AndrewAndrew Uh, this is just painful. It’s a bit like the “School Violence” tract in its attempt to portray Christianity as a rebellious act, one that might make bad people upset. More than that, it’s disappointing because these same Kent Hovind inspired arguments have been bopping around for years. Despite the best efforts of rational people to stamp them out, they keep popping up, like cockroaches.

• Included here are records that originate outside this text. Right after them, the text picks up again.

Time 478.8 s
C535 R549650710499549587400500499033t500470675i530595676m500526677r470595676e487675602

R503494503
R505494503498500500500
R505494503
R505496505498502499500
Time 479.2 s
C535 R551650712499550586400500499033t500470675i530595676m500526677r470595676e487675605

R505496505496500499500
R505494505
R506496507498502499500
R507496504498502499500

As you can probably tell, I’m not particularly sympathetic to religion, but the issue isn’t even really “evolution vs. Christianity”, it’s more along the lines of “Biblical literalism vs. evolution.” There are plenty of Christians who are scientists, and they seem to be able to do their work without compromising their beliefs. Maybe that’s because they aren’t afraid their entire world will crumble if some random passage from Genesis is proven inaccurate. I suspect these things just aren’t a problem for people who don’t emphasize the literal meaning of every passage. Heck, even people like Tim Todd must do this to some extent, unless he really does follow all the rules in Deuteronomy. Yeah, I know, “New Covenant” and all that… but that means they don’t really take every passage. Why are some more valuable than others? If you can just throw out whole blocks of the text without a second thought, what does that mean about the parts you kept?

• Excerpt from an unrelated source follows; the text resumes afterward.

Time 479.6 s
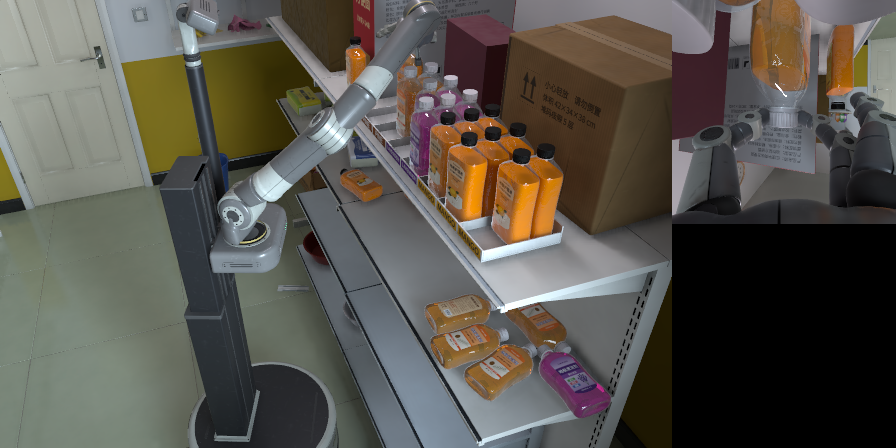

The Bible isn’t a science book, and using it as such will get you in trouble. Remember 1 Kings 7:23, the “Pi is equal to 3” passage? Thankfully we don’t have a cottage industry devoted to overturning basic mathematics. Unfortunately, we do have an industry devoted to overturning the teaching of basic biology in favor of ignorance and superstition, a view of the universe that points to every apparent mystery and says “God lives there.”

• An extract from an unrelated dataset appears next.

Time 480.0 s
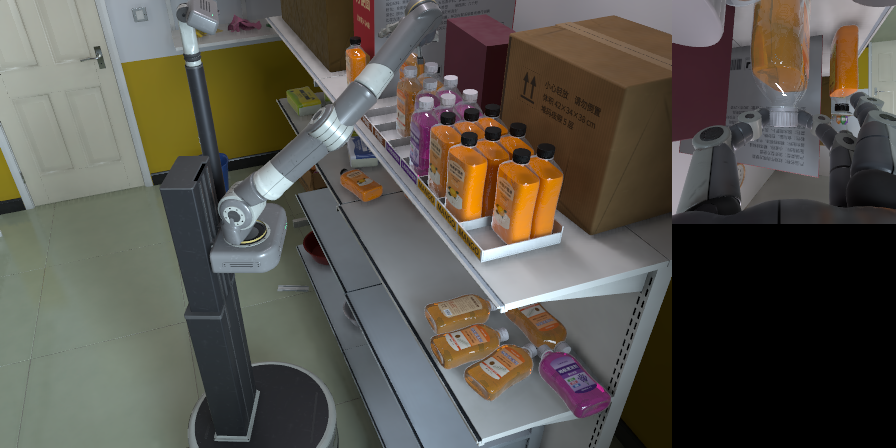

Two hundred years ago the mechanisms of disease were not well understood. Disease was the result of God’s displeasure, or Satan’s will, or something like that, and bacteria and viruses weren’t on anyone’s radar. Now, of course, because of the scientific method, we have effective ways of treating or eliminating diseases that once cost many lives. Much of this research proceeded in the face of opposition by the religious, who felt this was a way of flouting God’s will. Even today there are Christian sects who oppose vaccination, and their innocent kids still get polio, which is of course God’s punishment for… something.

I simply don’t understand a world-view that works like this. Mankind's attempts to understand the universe around us have yielded real dividends in the practical world. If we look at lightning and shrug and say, “God must be angry” we never learn about electricity. If we look at a riverbank with many layers, and say “Noah’s flood” we never study geology, and we don’t learn where to find petroleum deposits. Instead of a methodical approach, we have blind trial and error that occasionally gives results, which we can then thank a capricious God for. This is a pre-modern view of the universe, one that kept humans mired in disease and misery for millennia. Unfortunately, it seems there are people who thought we were better off that way.